「絵美ちゃん、ちょっと相談があるのよ。今年はね。典子さんも進さんも8月の中旬まで、富士見の山荘に行けそうもないんですって、、、」
絵美子は母の言葉が終わらないうちに、不服そうに口を挟んだ。
「まあ!今年はお父様も駄目、おじいちゃまも夏祭りの世話役で行けないんじゃ、お母様も居残りでしょう」
例年、田島家の人々は真夏の暑さや、観光客と海水浴の人々のざわめきを避けるように八ヶ岳の高原で夏のひと時を過ごしてきたのである。
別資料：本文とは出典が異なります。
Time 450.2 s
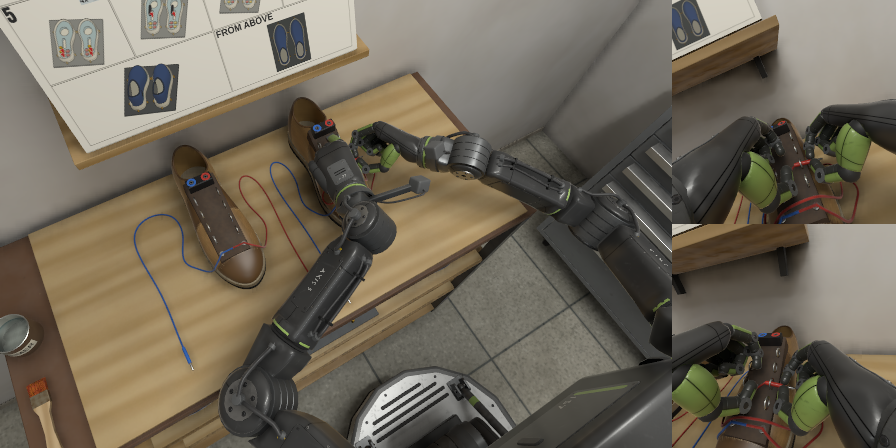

「だからね、絵美ちゃん、典子さんはあなたの車で良介さんと和江さんを一緒に連れて行ってくれないかというのよ。今年は色々忙しいでしょ。新病院のこともあるし、、、。私も15日の諏訪湖の花火大会にはいけるから、それまで若い人たちだけで過ごすというのは、どうかしらね。その代わり、今年は花火大会、招待席で見れることになっているのよ」
「ワァ、素敵!いいわよ。今年は特別ですもの。大人がいないほうが楽しいこともあるもの」と、いたって、絵美子は正直である。
「でも、あまり気ままにしては駄目よ。管理人の安野さんご夫婦には、いつも面倒ばかり掛けているんですからね。すべて任せきりにしないで、じぶんたちのことぐらいはやって下さいよ」
「はい、はい。お母様」と綾子に生返事をすると、絵美子は典子のほうに向き直り、
「叔母様、それで良介くんと和江さんはいつごろ行けるんですの」と心は高原に飛ぶ。